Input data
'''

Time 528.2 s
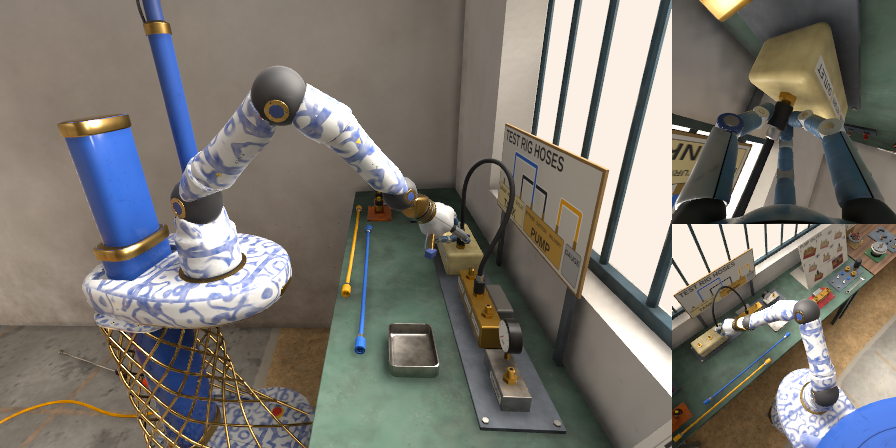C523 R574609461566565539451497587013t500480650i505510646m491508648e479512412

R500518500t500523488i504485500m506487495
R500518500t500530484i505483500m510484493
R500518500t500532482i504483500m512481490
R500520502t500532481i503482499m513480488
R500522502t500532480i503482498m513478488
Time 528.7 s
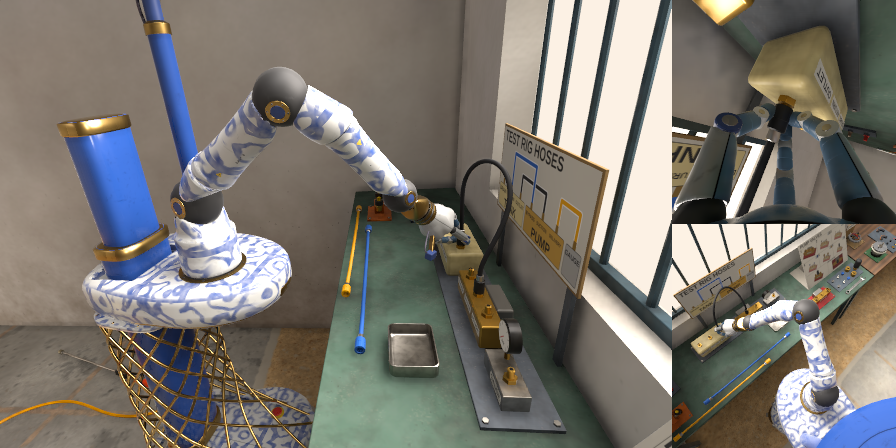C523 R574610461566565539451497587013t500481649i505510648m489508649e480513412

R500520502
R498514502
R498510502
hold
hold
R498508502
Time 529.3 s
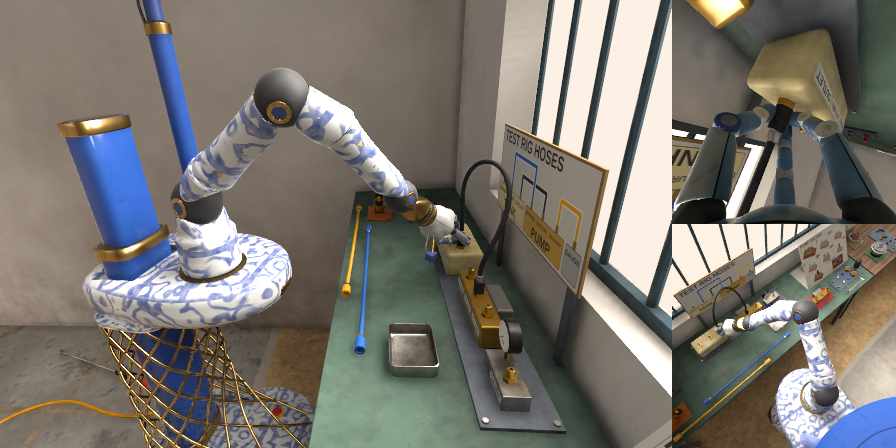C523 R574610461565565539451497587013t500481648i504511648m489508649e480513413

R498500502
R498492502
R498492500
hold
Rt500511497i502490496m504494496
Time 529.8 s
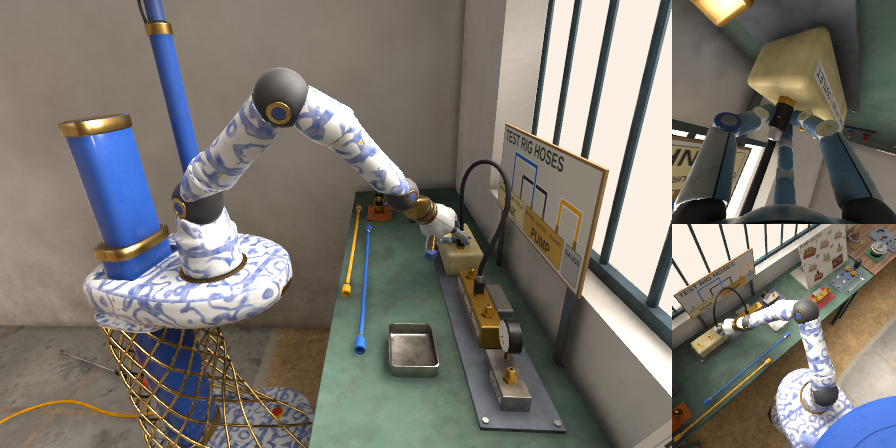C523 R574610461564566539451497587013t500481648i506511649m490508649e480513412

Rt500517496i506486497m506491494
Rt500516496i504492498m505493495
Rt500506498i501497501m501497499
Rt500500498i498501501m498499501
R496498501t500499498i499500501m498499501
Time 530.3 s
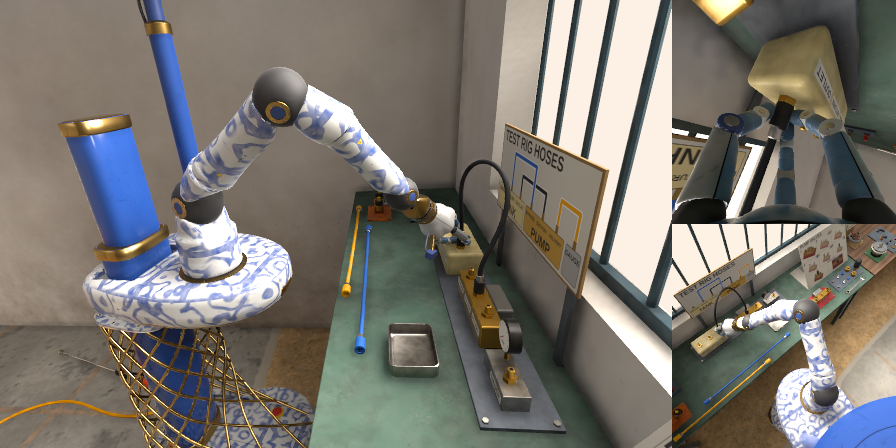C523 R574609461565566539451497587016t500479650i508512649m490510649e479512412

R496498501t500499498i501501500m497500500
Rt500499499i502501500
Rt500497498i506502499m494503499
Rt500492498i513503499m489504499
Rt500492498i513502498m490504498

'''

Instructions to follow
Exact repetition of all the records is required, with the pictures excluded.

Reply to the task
Time 528.2 s
C523 R574609461566565539451497587013t500480650i505510646m491508648e479512412

R500518500t500523488i504485500m506487495
R500518500t500530484i505483500m510484493
R500518500t500532482i504483500m512481490
R500520502t500532481i503482499m513480488
R500522502t500532480i503482498m513478488
Time 528.7 s
C523 R574610461566565539451497587013t500481649i505510648m489508649e480513412

R500520502
R498514502
R498510502
hold
hold
R498508502
Time 529.3 s
C523 R574610461565565539451497587013t500481648i504511648m489508649e480513413

R498500502
R498492502
R498492500
hold
Rt500511497i502490496m504494496
Time 529.8 s
C523 R574610461564566539451497587013t500481648i506511649m490508649e480513412

Rt500517496i506486497m506491494
Rt500516496i504492498m505493495
Rt500506498i501497501m501497499
Rt500500498i498501501m498499501
R496498501t500499498i499500501m498499501
Time 530.3 s
C523 R574609461565566539451497587016t500479650i508512649m490510649e479512412

R496498501t500499498i501501500m497500500
Rt500499499i502501500
Rt500497498i506502499m494503499
Rt500492498i513503499m489504499
Rt500492498i513502498m490504498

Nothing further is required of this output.